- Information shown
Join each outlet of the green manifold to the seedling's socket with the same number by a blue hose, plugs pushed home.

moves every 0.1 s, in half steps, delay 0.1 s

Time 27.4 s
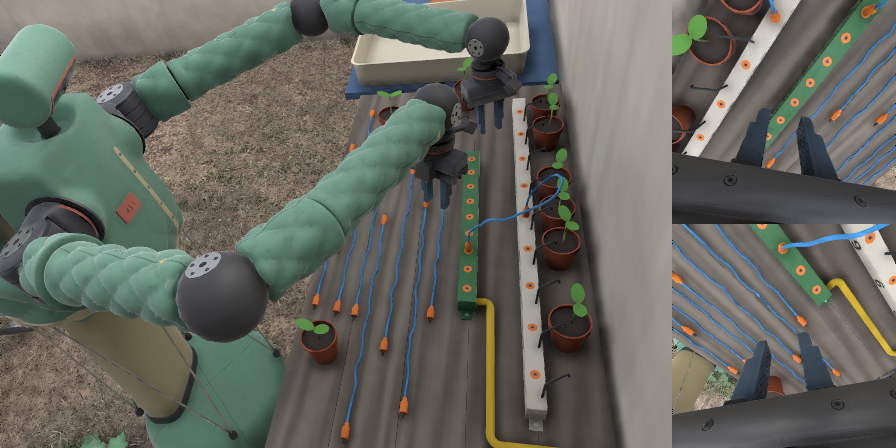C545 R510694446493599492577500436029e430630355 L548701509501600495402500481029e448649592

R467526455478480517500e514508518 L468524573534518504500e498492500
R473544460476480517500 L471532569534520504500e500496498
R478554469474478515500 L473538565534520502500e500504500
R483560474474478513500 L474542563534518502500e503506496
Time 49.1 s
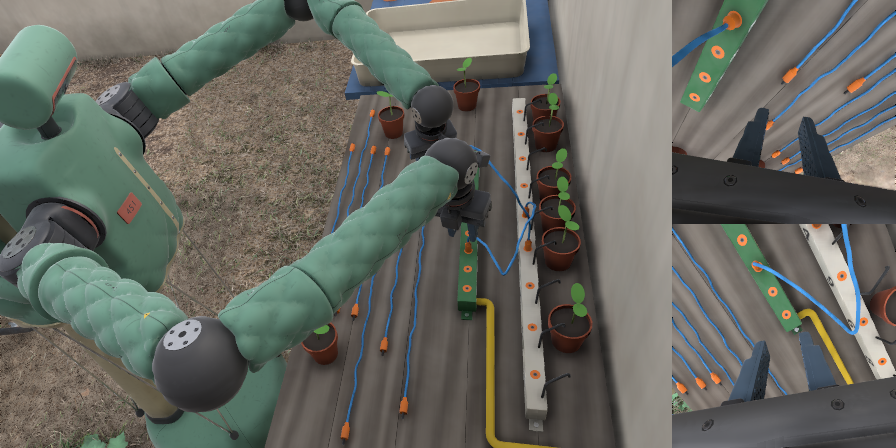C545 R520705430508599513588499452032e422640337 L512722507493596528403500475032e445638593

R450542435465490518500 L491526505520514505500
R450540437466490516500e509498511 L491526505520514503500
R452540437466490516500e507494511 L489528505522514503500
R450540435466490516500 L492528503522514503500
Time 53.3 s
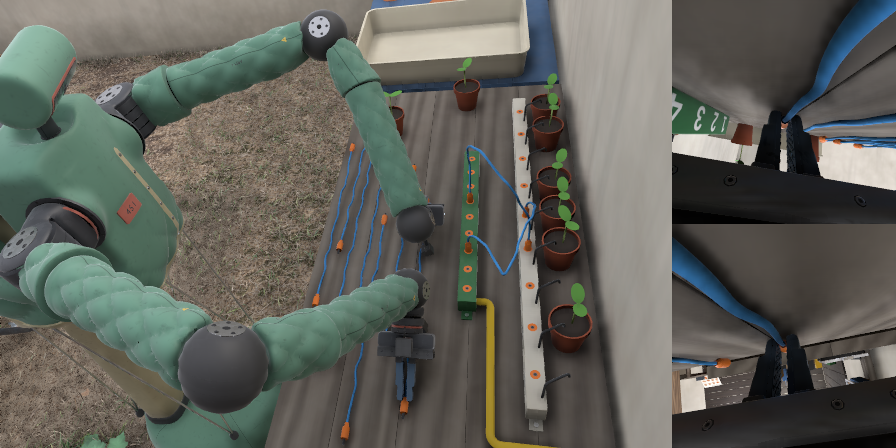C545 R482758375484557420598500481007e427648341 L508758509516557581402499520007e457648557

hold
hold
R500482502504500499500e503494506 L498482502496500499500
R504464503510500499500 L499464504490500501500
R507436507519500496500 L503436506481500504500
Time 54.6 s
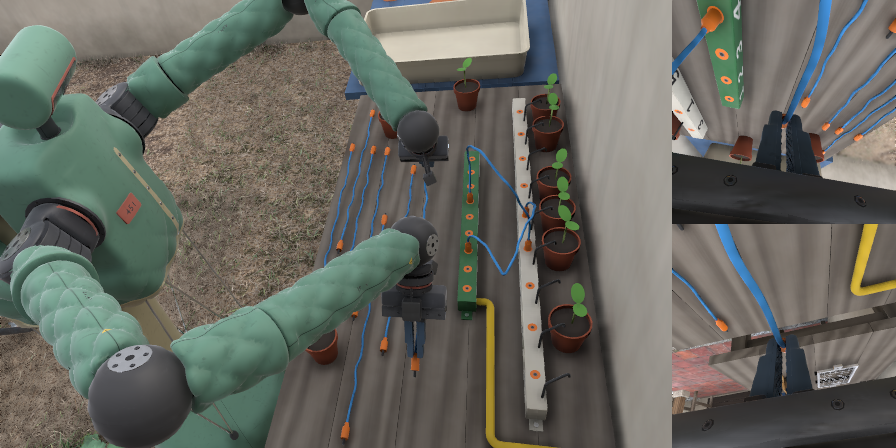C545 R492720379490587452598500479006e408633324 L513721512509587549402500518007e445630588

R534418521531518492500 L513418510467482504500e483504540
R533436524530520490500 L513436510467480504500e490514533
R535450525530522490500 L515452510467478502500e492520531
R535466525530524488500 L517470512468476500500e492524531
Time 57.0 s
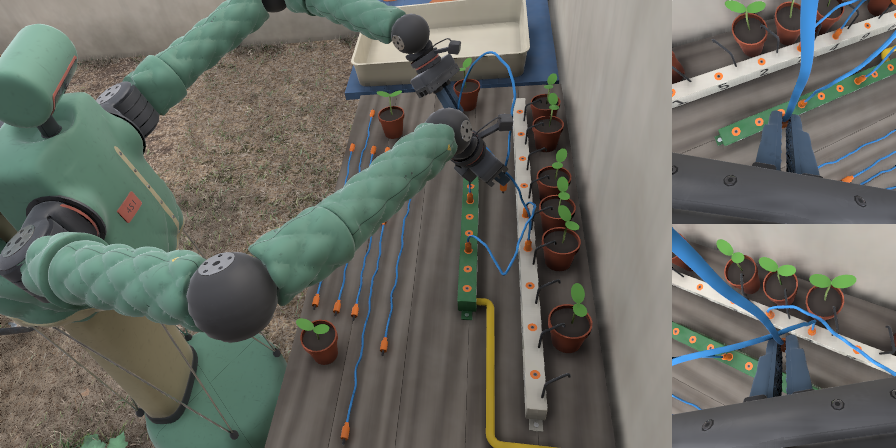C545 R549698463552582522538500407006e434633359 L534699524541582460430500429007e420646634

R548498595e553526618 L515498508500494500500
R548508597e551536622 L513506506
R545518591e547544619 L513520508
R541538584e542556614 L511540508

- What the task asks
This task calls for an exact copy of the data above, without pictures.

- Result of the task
Join each outlet of the green manifold to the seedling's socket with the same number by a blue hose, plugs pushed home.

moves every 0.1 s, in half steps, delay 0.1 s

Time 27.4 s
C545 R510694446493599492577500436029e430630355 L548701509501600495402500481029e448649592

R467526455478480517500e514508518 L468524573534518504500e498492500
R473544460476480517500 L471532569534520504500e500496498
R478554469474478515500 L473538565534520502500e500504500
R483560474474478513500 L474542563534518502500e503506496
Time 49.1 s
C545 R520705430508599513588499452032e422640337 L512722507493596528403500475032e445638593

R450542435465490518500 L491526505520514505500
R450540437466490516500e509498511 L491526505520514503500
R452540437466490516500e507494511 L489528505522514503500
R450540435466490516500 L492528503522514503500
Time 53.3 s
C545 R482758375484557420598500481007e427648341 L508758509516557581402499520007e457648557

hold
hold
R500482502504500499500e503494506 L498482502496500499500
R504464503510500499500 L499464504490500501500
R507436507519500496500 L503436506481500504500
Time 54.6 s
C545 R492720379490587452598500479006e408633324 L513721512509587549402500518007e445630588

R534418521531518492500 L513418510467482504500e483504540
R533436524530520490500 L513436510467480504500e490514533
R535450525530522490500 L515452510467478502500e492520531
R535466525530524488500 L517470512468476500500e492524531
Time 57.0 s
C545 R549698463552582522538500407006e434633359 L534699524541582460430500429007e420646634

R548498595e553526618 L515498508500494500500
R548508597e551536622 L513506506
R545518591e547544619 L513520508
R541538584e542556614 L511540508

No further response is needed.